Maryland departed Baltimore 13 September 1799 for the Surinam station. Arriving 1 October, the sloop cruised from French Guiana to Curaçao protecting American shipping from attacks by French warships and privateers. The Napoleonic Wars were ongoing in Europe and the French were searching and seizing merchant vessels trading with the British West Indies, causing much loss to American commerce. Maryland captured the schooner Clarissa, an American slave trader without papers 4 January 1800, and then on 26 July fell in with and recaptured without a fight the Portuguese brig Gloria da Mar, which had been captured by French privateer Cherry of Bourdeaux 13 days previous.

The sloop left Surinam for home 9 August 1800, having served since December 1799 as the only American naval vessel on the Surinam station.
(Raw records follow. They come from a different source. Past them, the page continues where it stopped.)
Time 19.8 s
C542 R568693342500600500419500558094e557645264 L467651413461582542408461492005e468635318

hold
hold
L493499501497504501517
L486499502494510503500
Sailing by way of St. Kitts, and St. Thomas, Maryland escorted a large convoy of American and British merchant vessels to safe waters, in addition to capturing Aerial, an American merchantman on 2 September. Aerial had been trading with the enemy and arraigned a fake capture by a privateer as cover. On 10 September 1800 she set sail for St. Thomas, Virgin Islands, with , escorting a convoy of 52 ships. On an unknown date she and the USS Maryland recaptured the brig Mahitable.
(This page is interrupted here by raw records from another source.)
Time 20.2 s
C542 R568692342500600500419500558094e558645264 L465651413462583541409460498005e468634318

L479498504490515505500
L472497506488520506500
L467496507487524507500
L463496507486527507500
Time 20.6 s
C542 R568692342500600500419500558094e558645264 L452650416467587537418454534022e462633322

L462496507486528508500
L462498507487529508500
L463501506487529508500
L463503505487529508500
Maryland arrived at Baltimore on 1 October for repairs. In a letter dated 20 February to Josiah Parker, Chaiman of the Committee on Naval Affairs, Navy Secretary Stoddert recommended selling her. The sloop departed Baltimore on 22 March 1801 with Congressman John Dawson of Virginia, President Adams' designated bearer of the amended and ratified Treaty of Mortefontaine with France, and arrived Havre de Grâce, France, in early May. The sloop remained until 15 July, when, because of difficulties in obtaining ratification, she was released by Congressman Dawson and sent home. Carrying several diplomatic passengers and important letters and dispatches, she returned to her home port in Baltimore on 28 August. Captain Rodgers discharged the crew and then sold Maryland on 2 October 1801 for $20,200.